As soon as we returned to the hotel, I called Aunt Eileen, just to check in with her. Things had been quiet at the house, oddly quiet, she said, without Michael around. She’d dreamed about him again.
“He was talking with a dark-haired girl named Lisa,” Eileen told me. “A very pretty girl, but she had a club foot. Lisa’s the name of Michael’s new girlfriend, but Brian told me that her feet are perfectly normal, as far as he could see, anyway.”
“Could you see where Mike was?” I said.
“In a very shabby room. It almost looked like the walls were covered with pieces of cardboard cartons. But I only got a few glimpses of them.”
I wondered if the Lisa she’d seen was another doppelgänger, but I decided against mentioning that to Aunt Eileen.
“The girlfriend, by the way,” she went on, “has called here twice to see if we’ve had any news about Michael. She sounds genuinely worried, poor girl.”
“I don’t suppose she knows anything that could be useful.”
“I did ask her. All she knew is that Michael called her Sunday morning. He was going to stop by the park to see ‘something,’ he told her, then go on to her house.”
“Which he never reached.”
“She was really angry until she heard the news at school. After I called them, the principal announced that he’d disappeared in the hopes that one of his friends would know something helpful, or so she told me.” Aunt Eileen paused for a sad sigh. “In my day we wouldn’t have dreamed of calling a boy’s house, though I have to admit that the circumstances probably give her a good excuse.”
“I’d say so, yeah.”
After we ended the call I got out the Agency laptop again and tried to do some more research on the Web.

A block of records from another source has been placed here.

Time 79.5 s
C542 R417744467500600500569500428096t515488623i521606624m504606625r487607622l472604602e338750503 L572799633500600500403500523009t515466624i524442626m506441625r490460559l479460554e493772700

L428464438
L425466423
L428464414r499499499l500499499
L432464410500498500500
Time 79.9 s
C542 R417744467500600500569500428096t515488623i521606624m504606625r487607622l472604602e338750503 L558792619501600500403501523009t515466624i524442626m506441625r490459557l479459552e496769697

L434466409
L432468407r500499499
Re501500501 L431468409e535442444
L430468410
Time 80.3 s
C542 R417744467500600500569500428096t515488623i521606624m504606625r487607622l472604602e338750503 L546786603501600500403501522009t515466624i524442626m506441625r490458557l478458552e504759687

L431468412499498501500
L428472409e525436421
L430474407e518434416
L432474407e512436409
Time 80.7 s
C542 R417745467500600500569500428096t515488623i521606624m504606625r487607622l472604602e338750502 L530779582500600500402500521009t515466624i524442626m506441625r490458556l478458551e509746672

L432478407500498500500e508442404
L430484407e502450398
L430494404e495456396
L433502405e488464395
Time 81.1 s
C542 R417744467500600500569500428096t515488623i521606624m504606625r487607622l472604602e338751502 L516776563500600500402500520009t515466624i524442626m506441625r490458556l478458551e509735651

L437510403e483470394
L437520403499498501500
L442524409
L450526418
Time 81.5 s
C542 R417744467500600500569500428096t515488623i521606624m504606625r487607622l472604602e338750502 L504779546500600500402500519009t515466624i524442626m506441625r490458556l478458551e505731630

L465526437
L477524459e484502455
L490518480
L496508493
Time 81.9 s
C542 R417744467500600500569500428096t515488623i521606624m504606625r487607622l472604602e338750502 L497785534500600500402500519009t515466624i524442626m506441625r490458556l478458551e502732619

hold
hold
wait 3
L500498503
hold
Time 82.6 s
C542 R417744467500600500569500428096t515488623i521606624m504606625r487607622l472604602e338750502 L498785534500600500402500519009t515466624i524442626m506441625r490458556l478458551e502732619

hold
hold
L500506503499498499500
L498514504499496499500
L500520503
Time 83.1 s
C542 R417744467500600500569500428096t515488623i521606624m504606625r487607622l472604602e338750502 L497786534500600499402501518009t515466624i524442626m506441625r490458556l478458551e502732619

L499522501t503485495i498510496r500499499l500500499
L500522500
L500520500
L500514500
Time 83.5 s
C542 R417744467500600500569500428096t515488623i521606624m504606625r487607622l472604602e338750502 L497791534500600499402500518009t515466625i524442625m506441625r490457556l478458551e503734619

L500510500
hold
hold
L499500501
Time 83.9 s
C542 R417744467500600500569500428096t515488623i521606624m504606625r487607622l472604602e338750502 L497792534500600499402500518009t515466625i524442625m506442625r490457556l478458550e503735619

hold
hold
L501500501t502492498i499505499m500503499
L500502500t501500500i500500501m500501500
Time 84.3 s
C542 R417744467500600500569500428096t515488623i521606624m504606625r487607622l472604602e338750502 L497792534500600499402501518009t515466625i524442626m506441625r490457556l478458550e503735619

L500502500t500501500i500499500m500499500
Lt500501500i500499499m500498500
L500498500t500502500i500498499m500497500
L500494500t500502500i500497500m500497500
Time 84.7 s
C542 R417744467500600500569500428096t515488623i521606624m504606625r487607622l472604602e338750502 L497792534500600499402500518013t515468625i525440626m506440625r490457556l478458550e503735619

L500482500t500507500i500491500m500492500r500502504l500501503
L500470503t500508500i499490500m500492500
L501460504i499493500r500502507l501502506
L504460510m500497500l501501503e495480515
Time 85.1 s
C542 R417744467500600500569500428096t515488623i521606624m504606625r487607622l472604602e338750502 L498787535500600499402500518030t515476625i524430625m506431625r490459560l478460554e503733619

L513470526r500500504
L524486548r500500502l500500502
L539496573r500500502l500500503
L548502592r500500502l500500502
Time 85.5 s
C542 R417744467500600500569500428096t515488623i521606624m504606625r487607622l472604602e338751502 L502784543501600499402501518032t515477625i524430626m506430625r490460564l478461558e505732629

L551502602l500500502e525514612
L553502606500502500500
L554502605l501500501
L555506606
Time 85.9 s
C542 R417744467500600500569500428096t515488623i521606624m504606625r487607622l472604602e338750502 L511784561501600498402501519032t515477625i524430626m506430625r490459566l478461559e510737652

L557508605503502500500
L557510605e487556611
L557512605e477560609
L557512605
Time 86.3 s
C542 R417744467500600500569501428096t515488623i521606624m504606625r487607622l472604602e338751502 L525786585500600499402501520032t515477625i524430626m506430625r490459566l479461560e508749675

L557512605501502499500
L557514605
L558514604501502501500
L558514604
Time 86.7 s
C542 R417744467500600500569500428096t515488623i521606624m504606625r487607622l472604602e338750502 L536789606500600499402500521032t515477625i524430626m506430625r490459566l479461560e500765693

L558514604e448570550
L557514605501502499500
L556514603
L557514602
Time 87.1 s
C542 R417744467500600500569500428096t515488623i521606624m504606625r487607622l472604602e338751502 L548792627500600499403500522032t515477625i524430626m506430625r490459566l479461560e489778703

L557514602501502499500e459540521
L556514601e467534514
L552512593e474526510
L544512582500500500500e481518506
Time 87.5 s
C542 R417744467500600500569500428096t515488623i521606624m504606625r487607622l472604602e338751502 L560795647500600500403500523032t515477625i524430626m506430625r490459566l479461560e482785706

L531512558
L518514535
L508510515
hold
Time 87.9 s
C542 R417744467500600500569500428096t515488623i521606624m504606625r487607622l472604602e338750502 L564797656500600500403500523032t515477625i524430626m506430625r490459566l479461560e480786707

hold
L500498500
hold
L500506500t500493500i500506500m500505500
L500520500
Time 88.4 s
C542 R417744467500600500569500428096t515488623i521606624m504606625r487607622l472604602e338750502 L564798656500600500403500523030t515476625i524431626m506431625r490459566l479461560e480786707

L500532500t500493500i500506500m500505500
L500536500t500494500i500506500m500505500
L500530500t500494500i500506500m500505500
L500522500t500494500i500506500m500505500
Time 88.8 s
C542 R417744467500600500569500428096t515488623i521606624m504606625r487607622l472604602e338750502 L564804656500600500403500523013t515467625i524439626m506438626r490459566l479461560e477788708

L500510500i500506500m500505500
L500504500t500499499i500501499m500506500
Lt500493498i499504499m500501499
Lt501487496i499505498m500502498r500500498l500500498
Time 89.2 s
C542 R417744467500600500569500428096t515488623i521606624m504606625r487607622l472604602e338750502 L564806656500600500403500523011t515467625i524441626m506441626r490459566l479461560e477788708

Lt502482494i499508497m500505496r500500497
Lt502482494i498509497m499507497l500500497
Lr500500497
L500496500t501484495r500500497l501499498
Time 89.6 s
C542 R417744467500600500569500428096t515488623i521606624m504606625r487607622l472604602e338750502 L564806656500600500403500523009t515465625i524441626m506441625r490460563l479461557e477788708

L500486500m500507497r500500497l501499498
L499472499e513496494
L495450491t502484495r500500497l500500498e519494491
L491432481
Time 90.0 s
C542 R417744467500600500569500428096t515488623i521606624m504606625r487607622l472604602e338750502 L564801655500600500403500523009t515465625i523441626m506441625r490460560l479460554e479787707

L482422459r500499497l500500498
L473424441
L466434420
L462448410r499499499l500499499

I found nothing new and finally gave up in disgust. As usual Ari was watching soccer on TV with the sound off. I was about to suggest a better way to spend the evening when his phone rang: Lieutenant Sanchez.
For some minutes Ari paced around, listening more than talking, then signed off. He sat down on the edge of the bed and smiled his tiger’s smile.
“They found the car, the blue Toyota,” he said. “Parked on Geary Boulevard. Someone’s been living in it, Sanchez told me. Dirty clothes, blankets, food scraps, the usual.”
“Yeah, that was Johnson. Was it listed as stolen?”
“Yes. The officers who found it were looking it over when they saw a man who more or less answered Doyle’s description come out of a shop. He took one look at them and went back in. The shop owner told them he’d run out the rear door.”
“So he knows the cops have it.”
“Yes, unfortunately. He won’t be going back to it. They’ve towed it.”
“He’s going to be real desperate now. Did they find any weapons?”
“No, which worries me. It’s possible our pair found a place to hide at least the long guns.”
“To say nothing of a place to make silver bullets, unless they cast them back home in the deviant level.”
“True. I was hoping it would be the windmill, but obviously not.” Ari paused, thinking. “So, what now? I can’t do much more on my own without stepping on Sanchez’s toes. I hate waiting around doing nothing, but he’s mobilized his resources well. They should pay off eventually.”
“Eventually could be too late for the rest of the Hounds. Don’t forget, Doyle knows who they are. I’ll bet he even knows where Grampian lives. As long as those two are on the loose, Grampian’s in danger, to say nothing of the occasional innocent bystander.”